С каждым днем все раньше темнеет и раньше наступает ночь. Дикторша телевидения пожелала Валеру доброй ночи, а потом стали передавать новости для глухих… или это было вчера? Лео обещал принести антенну, с помощью которой можно будет ловить «Англию-3» и «4», он уже давно положил денежки себе в карман, но до сих пор никакой антенны нет и в помине. И суть совсем не в том, что ему, Валеру, приходится смотреть «Англию-1» и «2», когда все другие станции дают таблицу и гудят, у англичан ведь другое время, на час раньше, чем у нормальных людей, как европейцы такое допускают — для Валера загадка. Этим англичанам когда-нибудь здорово влетит, им еще всыплют по первое число и заставят говорить по-фламандски. Ну почему мы говорим half-time, когда играем в футбол или пишем в объявлении: «Продается бунгало»? А у англичан есть в обиходе фламандские слова?
Валеру представляется соблазнительная картина: он легко и грациозно расхаживает в тапочках перед собственным бунгало, а рядом с ним переваливаются с боку на бок разжиревшие куры, из которых сами собой вываливаются яйца в коричневую крапинку. На мостике, дугой перекинувшемся через пруд, стоит его голубой автомобиль «БМВ», со свежим номером «Хюмо», небрежно брошенным на сиденье водителя.
Валер разочарован в Марселе. Раньше, бывало, он приносил то марципан, то шоколадку, а сейчас одни лишь сигареты, убивающие его мать, да зелень, которую бы всякий нормальный человек не раздумывая выбросил в мусорное ведро, конечно если у него огромный роскошный сад, где полно не отравленной химикатами зелени. Конечно, в этот раз Валер не мог обидеть парня, но в следующий раз он все же поговорит с ним об этом. Сара, конечно, бросится защищать своего первенца, но на то она и мать. Они ведь все ненормальные.
С Лео-то все ясно — в один прекрасный день его фотография появится на первой полосе газеты; на руках — наручники, двое жандармов по бокам, голова опущена. Лео увел мой «ситроен», чуть ли не у меня из-под носа. «Тебе, па, больше нельзя ездить в этой машине, ты опасен на дороге». Вот так запросто за тебя решает твой собственный ребенок, и только потому, что ты стал неважно видеть и однажды забыл заплатить страховку. «А деньги за твою машину я обратил в ценные бумаги. Они в банке и всегда твои». Да-да, знаем мы это.
Валера мучит ужасная, изнурительная жажда, человек не успеет и глазом моргнуть, а уже гибнет от недостатка влаги, и вот, несмотря на категорический запрет доктора Брамса, Валер осушает полбутылки «Фанты», да-да, пусть там сахар и все прочее, да кто его разберет, что это за сахар в крови?
Если слегка наклонить голову, можно расслышать в нескольких кварталах отсюда грохот машин, которые едут одна за другой и образуют пробку перед мойкой. «Car-wash» — еще одно английское слово на фламандской земле. А зачем эти машины мыть, если через день-два они снова будут мчаться на юг, покрываясь дорожной пылью?
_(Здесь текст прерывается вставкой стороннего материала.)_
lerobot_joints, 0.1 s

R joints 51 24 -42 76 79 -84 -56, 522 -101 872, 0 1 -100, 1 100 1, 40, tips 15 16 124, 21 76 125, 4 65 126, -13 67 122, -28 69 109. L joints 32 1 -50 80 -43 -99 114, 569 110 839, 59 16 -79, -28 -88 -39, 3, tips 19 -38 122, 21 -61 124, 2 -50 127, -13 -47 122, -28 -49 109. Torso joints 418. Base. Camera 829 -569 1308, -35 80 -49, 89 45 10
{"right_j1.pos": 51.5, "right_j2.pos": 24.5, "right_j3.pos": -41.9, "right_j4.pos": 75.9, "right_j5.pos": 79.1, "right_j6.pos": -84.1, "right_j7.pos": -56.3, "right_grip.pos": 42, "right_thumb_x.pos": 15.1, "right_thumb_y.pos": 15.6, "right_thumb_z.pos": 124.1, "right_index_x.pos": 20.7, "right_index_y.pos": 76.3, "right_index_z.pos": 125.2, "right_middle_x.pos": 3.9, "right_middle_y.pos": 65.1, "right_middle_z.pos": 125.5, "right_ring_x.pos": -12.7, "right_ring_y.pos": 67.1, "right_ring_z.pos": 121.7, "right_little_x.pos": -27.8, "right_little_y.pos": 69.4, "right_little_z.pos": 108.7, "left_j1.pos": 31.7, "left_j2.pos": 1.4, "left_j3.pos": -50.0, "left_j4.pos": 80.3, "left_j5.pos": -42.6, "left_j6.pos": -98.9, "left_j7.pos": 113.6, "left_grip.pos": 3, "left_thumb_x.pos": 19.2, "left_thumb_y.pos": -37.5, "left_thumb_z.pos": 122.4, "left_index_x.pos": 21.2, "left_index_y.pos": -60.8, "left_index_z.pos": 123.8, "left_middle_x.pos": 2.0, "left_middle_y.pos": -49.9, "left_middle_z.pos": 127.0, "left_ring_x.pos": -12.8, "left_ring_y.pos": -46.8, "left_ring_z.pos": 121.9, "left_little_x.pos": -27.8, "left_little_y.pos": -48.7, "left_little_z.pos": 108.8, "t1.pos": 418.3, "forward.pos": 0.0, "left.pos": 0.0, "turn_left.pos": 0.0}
Сара оставила свет в кухне, словно у него денег куры не клюют. Она никогда не умела экономить и все, что он заработал, пустила на ветер.
— Я прожил жизнь зря, — говорит он громко.
Интересно, слышит ли она его? С каждым днем определить это все труднее. Эта женщина всегда была жадной, скрытной и лживой и теперь уже вряд ли изменится. Она всегда была себе на уме.
Может, она думает, что он слепой и не замечает, как за его спиной она подмигивает сыновьям, ухмыляется девчонке из бюро социальной помощи и строит козни против него вместе со своей сестрицей Полиной?
И с этим уже ничего не поделаешь. Никогда не выйдет она из этого вокруг себя очерченного и на себя направленного замкнутого круга, никогда не сойдет с заледеневшей детской площадки, где корячится одна, играя с огнем, не шагнет на подтаявший ледок и не подойдет к нему со словами: «Валер, ты женат на мне, а это значит, что мы товарищи, смотри, Валер, видишь на дороге разметку, побредем же вместе, держась за руки, — назло завистникам».
Может быть, в прошлом он чем-то обидел ее, но чем и когда? Разве все упомнишь? Нужно изобрести машины, которые бы все фиксировали: каждый жест, каждое слово, которое может породить непонимание на многие годы; ведь порой одна небрежно брошенная фраза способна заставить человека оледенеть на всю жизнь.